インフルエンザ、新型肺炎は“有休扱い”で休むのが正解?
診断されて何日後から出勤できるのか?
そもそも、インフルエンザと診断された従業員の出勤を、いつから許可することが妥当なのでしょうか?
ひとつ参考になる指標として、学校保健安全法施行規則で定める基準があります。そこではインフルエンザの出席停止期間を「発症した後5日を経過し、かつ、解熱した後2日を経過するまで」と定めています。
このルールによれば、発症した次の日に熱が下がったとしても、発症の日を含めて少なくとも暦日6日間は登校できないことになります。
インフルエンザによる出勤停止についての法律の定めはありませんので、これに準じてルールを決めることも考えられますし、都度医師の指示に従うよう徹底することも考えられます。
従業員の側も守るべき義務がある
先ほど、出勤しようとする従業員を休ませる場合には、休業手当を支払う必要がある場合があるとお話しました。使用者(会社)には、従業員に安全な作業環境を提供し、健康保全を行うという「安全配慮義務」が課されており、インフルエンザを社内に持ち込む危険のある従業員の出勤を禁じ、他の従業員へ感染しないよう配慮する義務があります。
一方で、従業員も完全な労務の提供ができるよう、会社による安全衛生に関する指示をきちんと守り会社の指示に協力すること、自身の健康をこころがけること、いわゆる「自己保健義務」があると言われており、この場合であればしっかり休養し、万全な状態で仕事に戻ることを指します。

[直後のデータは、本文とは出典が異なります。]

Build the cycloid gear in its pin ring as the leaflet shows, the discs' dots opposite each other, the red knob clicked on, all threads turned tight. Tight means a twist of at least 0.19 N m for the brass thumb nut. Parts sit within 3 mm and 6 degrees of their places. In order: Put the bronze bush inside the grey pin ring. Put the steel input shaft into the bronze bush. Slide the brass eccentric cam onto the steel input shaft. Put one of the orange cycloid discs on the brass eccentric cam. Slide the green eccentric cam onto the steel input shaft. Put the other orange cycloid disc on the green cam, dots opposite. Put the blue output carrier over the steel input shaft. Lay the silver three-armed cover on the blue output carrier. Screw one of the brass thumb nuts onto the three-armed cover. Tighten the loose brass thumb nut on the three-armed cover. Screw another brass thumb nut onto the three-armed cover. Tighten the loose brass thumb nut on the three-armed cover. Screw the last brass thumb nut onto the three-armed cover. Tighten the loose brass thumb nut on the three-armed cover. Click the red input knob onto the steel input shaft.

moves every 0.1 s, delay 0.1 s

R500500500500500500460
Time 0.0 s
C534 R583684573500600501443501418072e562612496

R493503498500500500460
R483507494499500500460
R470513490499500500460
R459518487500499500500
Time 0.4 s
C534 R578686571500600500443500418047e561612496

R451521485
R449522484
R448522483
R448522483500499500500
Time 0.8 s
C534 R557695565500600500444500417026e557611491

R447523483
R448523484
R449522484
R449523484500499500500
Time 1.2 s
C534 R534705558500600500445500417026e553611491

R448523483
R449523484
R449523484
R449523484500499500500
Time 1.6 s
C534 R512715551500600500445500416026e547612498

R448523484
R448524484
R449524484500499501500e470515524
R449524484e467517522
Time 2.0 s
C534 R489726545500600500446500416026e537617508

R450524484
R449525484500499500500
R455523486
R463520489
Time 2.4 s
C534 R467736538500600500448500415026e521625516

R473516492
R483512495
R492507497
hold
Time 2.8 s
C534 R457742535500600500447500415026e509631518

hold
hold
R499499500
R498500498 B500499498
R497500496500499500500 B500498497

このような事情を考慮すると、インフルエンザで体調が万全でないにもかからわらず出勤しようとする従業員に、一概に使用者が6割払わなくてはならないというのも、実務的にはなかなか判断に苦慮(くりょ)する面があることがおわかりいただけると思います。
会社は、日頃から従業員に情報を発信し、インフルエンザにかかった場合は社内感染を防ぐためにもしっかり休むよう意識を徹底させることが大切です。